Hidden Barriers, Thin Profits
Industry insiders agree that the model comes with steep, often invisible barriers. Some argue that the very idea of brick-and-mortar liquor shops thriving on on-demand platforms is a “false proposition.”
“Physical liquor stores in China profit from price opacity. On-demand platforms drive traffic through price wars. These are fundamentally different logics,” said Zhou Yuan, China general manager for Georgian wine brand Ranina, which sells through platforms such as Meituan, Ele.me, and Freshippo. “The platforms are highly concentrated. It’s easy to open a shop, but it’s extremely difficult to make real money.”
Niu Hao, chairman of Shanxi-based San Juan Star Fire Wines International Trade, was even blunter. “On-demand is a pseudo-opportunity for street liquor shops,” he said. “The fastest-growing merchants on Meituan keep costs rock-bottom—RMB 1,000 warehouses, second-hand equipment, no renovations. Neighbourhood shops with high rents simply can’t compete.”

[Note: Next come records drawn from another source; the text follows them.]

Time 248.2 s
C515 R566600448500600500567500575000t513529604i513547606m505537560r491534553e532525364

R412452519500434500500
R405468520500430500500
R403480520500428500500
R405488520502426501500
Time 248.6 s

Niu’s company, once a wholesale player, pivoted to on-demand retail in recent years. He has noticed that its core customer base skews younger, with post-1995 consumers dominating and women making up more than half in some cities. By contrast, traditional liquor shops mainly cater to men in their 30s and 40s. “The operating logic is completely different,” he said. “To master this game, you first have to abandon the old one.”
What Sells Online
When it comes to products, standardised items—big brands with transparent pricing—fare best. On platforms like Meituan’s Waima Liquor and Alibaba’s Freshippo, the top sellers are still Penfolds, DBR Lafite, Cloudy Bay, Knock Knock, and private-label products sourced directly by the platforms.

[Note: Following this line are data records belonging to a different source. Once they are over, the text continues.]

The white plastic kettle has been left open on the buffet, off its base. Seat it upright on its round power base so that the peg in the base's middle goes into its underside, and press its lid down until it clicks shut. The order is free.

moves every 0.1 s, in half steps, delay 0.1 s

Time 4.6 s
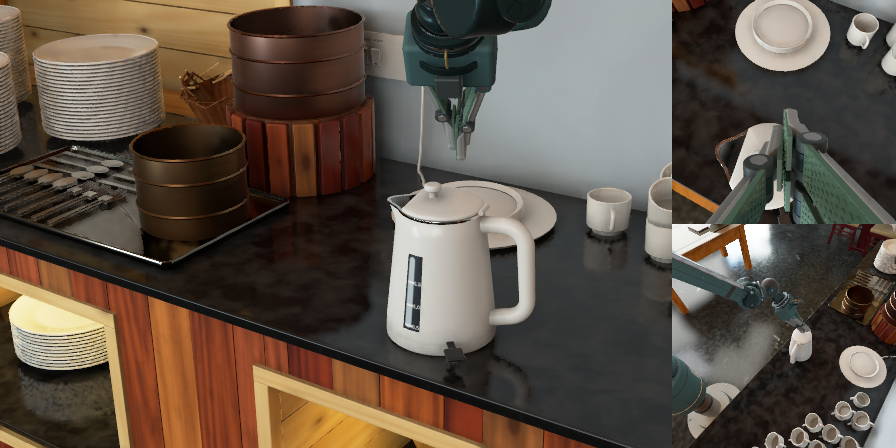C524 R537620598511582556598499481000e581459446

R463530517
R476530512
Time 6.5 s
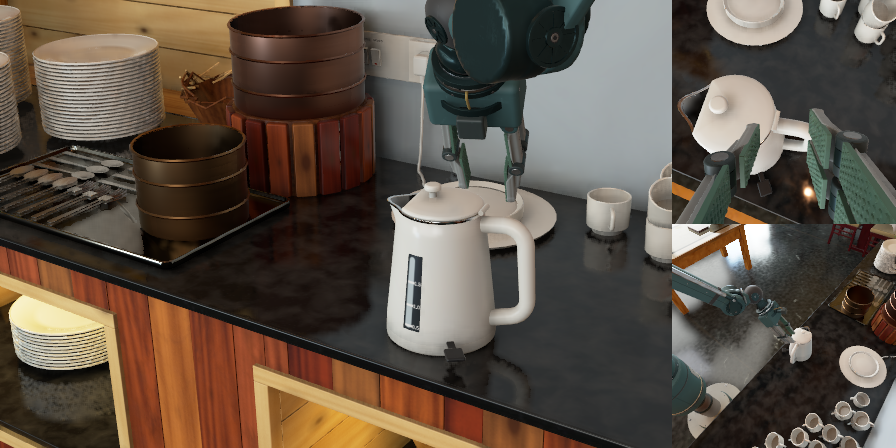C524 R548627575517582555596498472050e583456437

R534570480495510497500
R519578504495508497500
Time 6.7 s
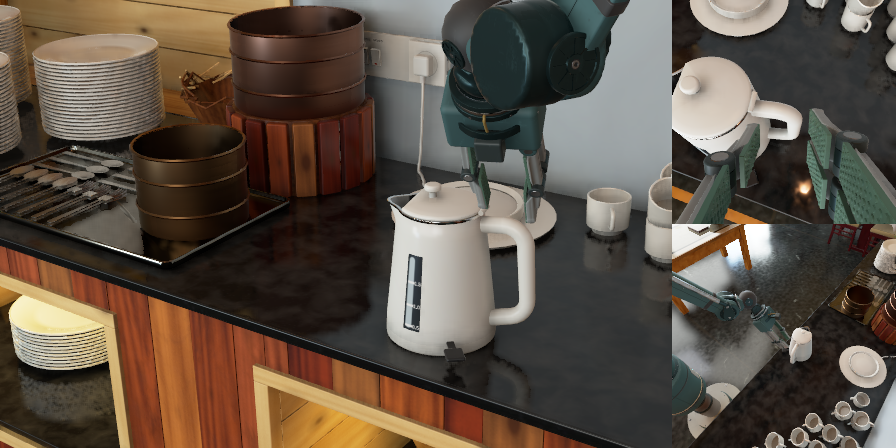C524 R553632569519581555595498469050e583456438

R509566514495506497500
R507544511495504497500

Niu believes the strongest performers fall into three price bands—RMB 29.9, 49.9, and 99—covering global mainstream brands and platform-owned labels. “What matters most is brand endorsement,” he said.
Where Does the Real Damage Lie?
Industry voices remain divided on whether on-demand retail is truly eroding traditional shops.
Zhou argued that poor sales in traditional stores cannot be pinned on the platforms. “In the past, liquor retail in China profited from information asymmetry,” he said. “But as the market becomes more transparent and consumers more mature, those margins are shrinking regardless of on-demand.”
Niu, however, sees the trend as an all-out price war. While relationship-driven sales will survive—“people still prefer to see the bottles in person before buying fine wines or wedding banquets”—he warned that broader consumption scenarios are disappearing. “The weak economy and collapse in business banquets have gutted traditional group-purchase channels,” he said.
For now, one thing is clear: on-demand retail has become an unstoppable force. For traditional liquor shops, it represents both opportunity and threat. Striking the right balance between traffic, pricing, and customer structure may decide whether they can secure a place in China’s new retail era.